Aastrom Biosciences, Inc. (Nasdaq:ASTM), a leading developer of expanded autologous cellular therapies for the treatment of severe cardiovascular diseases, today announced that it has submitted to the U.S. Food and Drug Administration (FDA) a special protocol assessment (SPA) describing the company's proposed Phase 3 clinical development program in critical limb ischemia (CLI).
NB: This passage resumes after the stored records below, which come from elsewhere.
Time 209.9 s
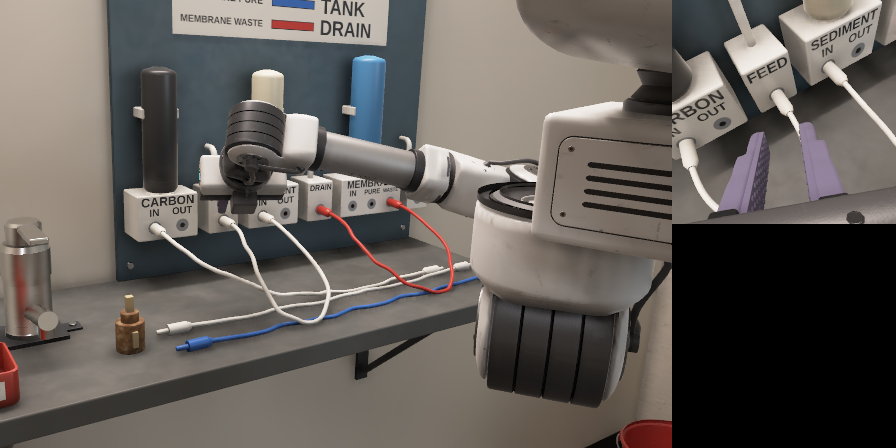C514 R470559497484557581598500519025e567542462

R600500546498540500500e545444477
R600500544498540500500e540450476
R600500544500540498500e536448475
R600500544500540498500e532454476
If the FDA concurs with the protocols outlined in the SPA, Aastrom expects to initiate the Phase 3 program in early 2011.

"We are pleased to have reached this important milestone for our CLI program and our plans for the Phase 3 pivotal clinical program remain on track," said Tim Mayleben, president and CEO of Aastrom. "Proceeding through the FDA's SPA process will help ensure consensus with FDA on trial design and endpoints, and will provide a clear and objective path forward as we advance our first-of-a-kind therapy for severely ill CLI patients."

CLI is the most severe form of peripheral artery disease, leading to over 160,000 major limb amputations per year in the U.S. Approximately 25% of patients will die within the 6-12 months following diagnosis, and less than 25% of patients survive four years. Therapeutic and surgical options are limited and often ineffective for the most severely affected patients.

Earlier this week, Aastrom announced that the FDA has granted fast track designation for the company's CLI program. The FDA's fast track program is designed to facilitate the development and expedite the review of new drugs and biologics intended to treat serious or life-threatening conditions and that demonstrate the potential to address unmet medical needs.